Short answer: hard, but not as hard as I thought.

This is part 2 of a series of posts on the implementation of a dependently-typed lambda-calculus. In part 1, we discussed the need for normalization of terms, and used a powerful, extensible approach called Normalization by Evaluation to implement a normalization procedure. In this post, we’ll implement the typechecking procedure for our small calculus, and crucially use the normalization procedure to do.

Bidirectional typechecking

Bidirectional typechecking is a technique that exploits a duality within terms to reduce the amount of typing information required from the programmer. We divide the syntax of terms into normal terms and neutral terms, precisely as we did for values, giving a syntactic characterization of beta-normal terms.

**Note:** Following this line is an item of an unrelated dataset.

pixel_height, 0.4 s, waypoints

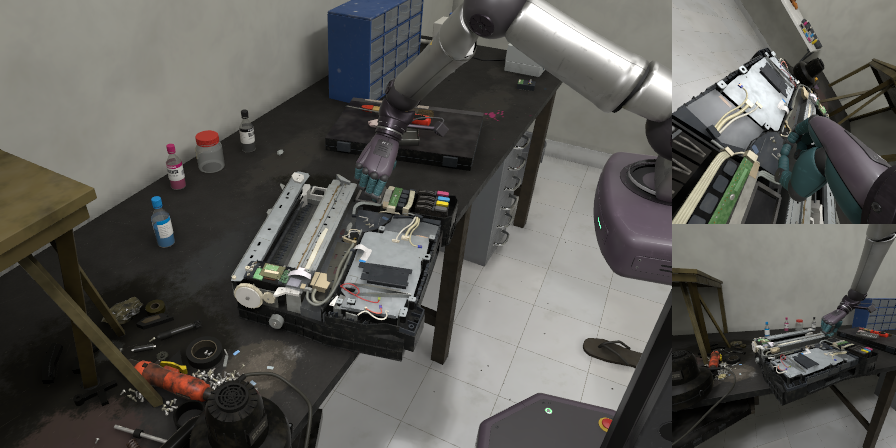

Normal terms are associated with constructors and are those terms whose typechecking is also type-directed. In other words, we check that a given normal term has a given type. Normal terms are also sometimes called checkable terms.
Neutral terms are associated with eliminators and are those terms from which their type may be synthesized. In other words, we infer the type of a neutral term in a given context. Neutral terms are therefore sometimes called synthesizable or inferrable terms.

For example, in order to appropriately extend the context during typechecking, we classify a lambda abstraction as a normal term. Hence, its type is given, making the context extension straightforward to compute. In picking apart the given type of the lambda abstraction, we obtain the expected type of the abstraction’s body, so we equally classify the abstraction body as normal.

Dually, we expect a function application to be neutral. To infer the type of an application, we first infer the type of its subject – requiring that the function be neutral assures beta-normality – and insist that the type be a Pi-type (x:A) -> B. This in turn reveals the expected type A of the function’s argument, so we let the argument be normal.

Here’s a BNF grammar.

Normal terms  t, A, B  ::= λx.t | () | (x:A) -> B | ⊤ | ★ | s
Neutral terms       s  ::= x | s t

This exposition shows intuitively that typechecking beta-normal terms is in some way easier. We begin by typechecking a normal term against its given type. The term, being a stack of introduction forms, is structurally aligned with its type. In doing so, we can easily extend the context at binding sites. Typechecking switches modes into type inference, when the normal term switches to a neutral term. Information stored in the context comes into play upon encountering a variable, and furthermore when inferring the type of the subject of a function application.

We express this bimodal typechecking scheme formally using a pair of mutually defined judgments.

G |- t <= A normal term t checks against given type A in context G.
G |- s => A neutral term s synthesizes type A in context G.

These judgments are defined inductively by the following rules. Let’s start with some straightforward ones.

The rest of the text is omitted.